“The Nazi Occult”, de Kenneth Hite

The Nazi Occult est un court ouvrage (80 pages) signé Kenneth Hite qui, comme son nom l’indique, s’intéresse à l’attrait qu’avaient les dirigeants nazis pour l’occultisme, la chasse aux reliques et autres phénomènes paranormaux.

Si vous suivez ce blog depuis un moment, vous savez que je voue un quasi-culte à Ken Hite, auteur – entre autres – de Suppressed Transmissions et spécialiste des occulteries à haut potentiel rôliste. Cependant, je dois avouer que ce bouquin ne tient à mon avis pas toutes ses promesses.

Commençons par le bon côté des choses: Ken Hite connaît son sujet et The Nazi Occult est un concentré d’érudition sur le sujet. Il ne s’intéresse pas seulement aux années 1930, mais aussi aux origines de cette passion pour l’occultisme dans les futurs cercles du IIIe Reich.

Pour toute personne qui veut se documenter sur le sujet, il y a dans cet ouvrage une kyrielle d’informations, d’anecdotes et, pour les rôlistes, de scénarios potentiels, à la recherche de mondes perdus, de reliques improbables, de secrets inavouables et de civilisations inconnues.

Le gros problème que j’ai avec cet ouvrage, c’est que Ken Hite mélange allègrement réalité historique et fiction. Oh, c’est clairement expliqué dès le départ: quand les hypothèses crédibles sont absentes ou contradictoires, il fait des choix ou se lance dans la narration.
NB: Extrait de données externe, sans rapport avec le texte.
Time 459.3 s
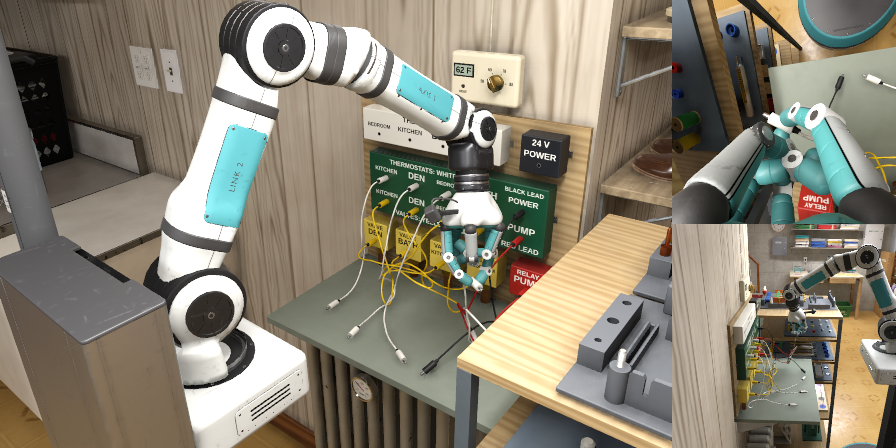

Le souci, c’est que ce n’est jamais clairement expliqué.

Ainsi, au détour d’une biographie sur tel dignitaire de l’Ahnenerbe, on a droit à des délires sur des cérémonies magiques qui auraient influencé le cours de l’histoire – sans conditionnel, sans avertissement préalable, dans la continuité du texte précédent. C’est un style, mais c’est un style qui a le défaut de jeter un doute sur l’intégralité du texte.

Alors, certes, ça donne droit à certains clins d’œil hilarants, notamment sur la bataille entre archéologues allemands et américains dans le désert égyptien en 1937 pour la possession de l’Arche d’Alliance, mais le plus souvent, on se retrouve interloqué à la lecture d’un paragraphe qui ne peut pas être historique.

J’ai l’impression que Ken Hite a essayé de s’inspirer de la “réalité fantastique”, le style du Matin des Magiciens, mais en oubliant qu’autant c’est un exercice qui est adapté pour un livre romantico-poético-occultiste, autant ce n’est pas approprié pour une sorte d’essai historique sur l’occultisme. J’aurais vraiment préféré que les hypothèses qui sortent d’un cadre purement historique soit clairement indiquées comme telles.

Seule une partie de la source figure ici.